The major problem with all of these systems at present is that they are merely read-only memories. Once they are constructed, their memories cannot be changed.

“It appears that new memories in the human brain are stored by changing the strength of the connections between neurons,” Hopfield said. “What we need to do is to find a way to change the resistance of the connections in our model so that the system can ‘learn.’ This presents a very serious materials problem.”

Not Insoluble

But not an insoluble one. Psaltis has, in fact, constructed rudimentary systems in which the memories can be changed, he said, “but they are not ready for practical applications.”

Meanwhile, it is possible to simulate that learning experience using a digital computer.

Hopfield and Tank, for example, are attempting to model the learning process of the garden slug. “The slug is one of the simplest biological systems available,” Hopfield said, “since it has only 5,000 to 10,000 neurons,” compared to 10 billion in the human brain.

Even so, the slug can undergo conditioning just like Pavlov’s dogs, which learned to salivate at the sound of a bell. If a slug is fed quinine, which has a bitter taste, before it is given a certain food, the slug will avoid that food in the future. If the quinine is given after the food, however, the slug learns nothing.
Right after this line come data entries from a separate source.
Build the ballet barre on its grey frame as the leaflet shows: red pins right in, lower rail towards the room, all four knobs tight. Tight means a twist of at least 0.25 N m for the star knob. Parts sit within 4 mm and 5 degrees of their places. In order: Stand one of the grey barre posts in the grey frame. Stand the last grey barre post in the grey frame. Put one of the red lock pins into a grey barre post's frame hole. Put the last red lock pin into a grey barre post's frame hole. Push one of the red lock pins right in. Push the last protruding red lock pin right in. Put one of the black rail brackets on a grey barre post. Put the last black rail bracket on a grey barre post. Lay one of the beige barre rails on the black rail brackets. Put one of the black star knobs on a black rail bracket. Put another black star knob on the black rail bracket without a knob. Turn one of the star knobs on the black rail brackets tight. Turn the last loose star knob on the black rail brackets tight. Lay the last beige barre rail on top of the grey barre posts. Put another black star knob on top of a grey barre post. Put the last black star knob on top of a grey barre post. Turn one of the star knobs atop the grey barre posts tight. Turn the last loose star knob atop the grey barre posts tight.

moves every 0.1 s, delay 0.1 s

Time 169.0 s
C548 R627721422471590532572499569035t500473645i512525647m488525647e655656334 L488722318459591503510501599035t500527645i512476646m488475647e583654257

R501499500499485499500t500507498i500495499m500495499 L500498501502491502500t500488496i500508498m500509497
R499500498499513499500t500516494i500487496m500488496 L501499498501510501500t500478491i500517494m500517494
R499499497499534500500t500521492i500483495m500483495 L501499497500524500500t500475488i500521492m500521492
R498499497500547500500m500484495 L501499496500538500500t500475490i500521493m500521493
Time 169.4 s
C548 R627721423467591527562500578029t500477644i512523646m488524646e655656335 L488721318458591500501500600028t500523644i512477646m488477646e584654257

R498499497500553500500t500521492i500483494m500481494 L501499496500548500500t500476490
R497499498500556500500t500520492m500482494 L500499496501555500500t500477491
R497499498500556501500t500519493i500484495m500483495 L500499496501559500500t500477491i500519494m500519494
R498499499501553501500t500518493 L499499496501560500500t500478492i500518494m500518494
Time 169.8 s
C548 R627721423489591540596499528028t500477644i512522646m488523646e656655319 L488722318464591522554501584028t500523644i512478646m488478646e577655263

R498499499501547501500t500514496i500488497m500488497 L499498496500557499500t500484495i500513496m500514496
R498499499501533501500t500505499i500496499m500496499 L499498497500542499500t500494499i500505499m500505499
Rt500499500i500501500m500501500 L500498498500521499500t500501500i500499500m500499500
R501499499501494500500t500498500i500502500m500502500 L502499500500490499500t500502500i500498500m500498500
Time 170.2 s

Hopfield and Tank have managed to reproduce this behavior. When their electronic slug is, in effect, given a bitter substance before it eats a food, it will no longer eat that food. But when the bitter taste is given afterward, there is no effect.

This result, Hopfield said, indicates that the strong feeling of time sequence that animals and humans possess may originate at the very basic level of the single nerve cell and its interconnections.